Duranta erecta
My blue Butterfly Pea, together with Autumn Belle's and Kanak's inspired me to post all blue flowers today. It also is Friday and i am very tired, so i would lessen my stress and worries by posting my blue flowers. Hopefully i will be revived and relieved after seeing the final outcome. I will be gathering what i just recently had, if i can still see them.Blue flowers are really inspiring, whatever others equate them with. They evoke a certain mystical feeling in me and maybe they touch the soul. Tell me their effect with you. Will you please? Thanks. (By the way, with all these posting and thinking, my cup of coffee on my computer table just got cold, i forgot all about it!
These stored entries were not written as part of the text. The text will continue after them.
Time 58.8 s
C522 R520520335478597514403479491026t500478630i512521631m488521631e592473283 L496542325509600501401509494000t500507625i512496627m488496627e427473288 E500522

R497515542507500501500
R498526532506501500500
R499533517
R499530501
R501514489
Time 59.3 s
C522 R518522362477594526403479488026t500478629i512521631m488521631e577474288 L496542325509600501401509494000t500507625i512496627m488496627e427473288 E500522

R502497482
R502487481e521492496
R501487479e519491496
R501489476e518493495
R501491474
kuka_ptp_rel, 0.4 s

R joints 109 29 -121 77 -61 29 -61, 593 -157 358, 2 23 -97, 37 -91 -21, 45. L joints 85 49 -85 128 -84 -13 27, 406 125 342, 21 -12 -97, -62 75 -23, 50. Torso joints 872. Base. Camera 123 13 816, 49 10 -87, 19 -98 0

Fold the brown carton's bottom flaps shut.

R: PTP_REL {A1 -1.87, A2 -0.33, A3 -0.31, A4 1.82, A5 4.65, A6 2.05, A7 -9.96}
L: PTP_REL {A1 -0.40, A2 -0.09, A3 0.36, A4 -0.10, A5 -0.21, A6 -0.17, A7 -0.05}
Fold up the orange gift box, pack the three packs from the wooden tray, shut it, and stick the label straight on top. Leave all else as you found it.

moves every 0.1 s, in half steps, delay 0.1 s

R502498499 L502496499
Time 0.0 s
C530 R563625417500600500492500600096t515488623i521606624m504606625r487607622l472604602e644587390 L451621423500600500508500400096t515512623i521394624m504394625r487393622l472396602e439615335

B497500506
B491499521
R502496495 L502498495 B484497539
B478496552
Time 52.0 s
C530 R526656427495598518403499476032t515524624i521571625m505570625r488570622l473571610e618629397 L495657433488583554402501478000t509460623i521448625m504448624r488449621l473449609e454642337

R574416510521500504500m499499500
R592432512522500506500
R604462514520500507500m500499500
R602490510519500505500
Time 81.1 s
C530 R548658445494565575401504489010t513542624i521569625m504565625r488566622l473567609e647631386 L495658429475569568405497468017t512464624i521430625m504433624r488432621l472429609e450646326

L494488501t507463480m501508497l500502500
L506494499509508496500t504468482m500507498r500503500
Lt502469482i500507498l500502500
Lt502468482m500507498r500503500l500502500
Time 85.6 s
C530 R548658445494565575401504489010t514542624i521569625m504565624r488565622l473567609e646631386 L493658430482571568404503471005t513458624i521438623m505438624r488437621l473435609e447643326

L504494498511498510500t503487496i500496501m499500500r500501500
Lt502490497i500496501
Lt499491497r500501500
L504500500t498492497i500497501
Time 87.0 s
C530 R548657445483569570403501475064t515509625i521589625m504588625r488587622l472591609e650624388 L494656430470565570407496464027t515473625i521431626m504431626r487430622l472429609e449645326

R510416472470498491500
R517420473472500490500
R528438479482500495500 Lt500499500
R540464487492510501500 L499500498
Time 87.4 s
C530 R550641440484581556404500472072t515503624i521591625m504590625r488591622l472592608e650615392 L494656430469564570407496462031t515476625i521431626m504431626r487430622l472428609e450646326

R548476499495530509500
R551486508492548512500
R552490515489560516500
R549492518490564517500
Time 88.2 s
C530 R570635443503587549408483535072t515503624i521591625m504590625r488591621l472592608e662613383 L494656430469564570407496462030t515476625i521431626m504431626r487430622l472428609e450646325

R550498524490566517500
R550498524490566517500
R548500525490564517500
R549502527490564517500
Whew!)
The above is just a single plant left to grow vigorously on its own, without fertilizer, only watering on sunny days. I let the stem grow about one meter without branches to give more emphasis on the elevated canopy. The small shoots arising from the main stem are pruned or pricked. Vigorous water sprouts are pruned as well.
This bunch is just one end of a stem from the above plant. My mother even got some of these for making flower arrangements to bring to the cemetery last All Saints' Day, as remembrance for my late father.
It went well with the yellow and red flowers with some Cycas fronds placed at the back for support and provide the greens!
Even the above left photo of the ground
where these cute, little flowers dropped, is also artistically nice. The Caladium on the above right seemed happy carrying the fallen flowers, and provided nice color contrast to them. (Will anybody please tell me what they think about them?)
The butterflies love this flower because they will not go distances to put their proboscis inside. That's the reason they also love Lantana, Ixora and all others of the same minute flowers bunched together.
I am sure you will agree with me that the butterflies love them, look at my photos. Aren't the butterflies happy with them?
The blue at the right is Ideopsis juventa manillana, while the red is Papilio romanzuvia, the black is Hypolimnas bolina.
And, another blue flower very often visited by the butterflies are weeds called Stachytarpheta jamaicensis. Don't be bothered by the difficult name, but i don't have a common name, so please bear with it.
As a Post Script to this post on blues, i added 2 more photos of the Stachytarpheta jamaicensis. Now i know the common name of this is porterweed, courtesy of Kanak. And i would also like to thank Kiki of Awake with Charm and Spirit for the post inspiration, and being a kindred spirit.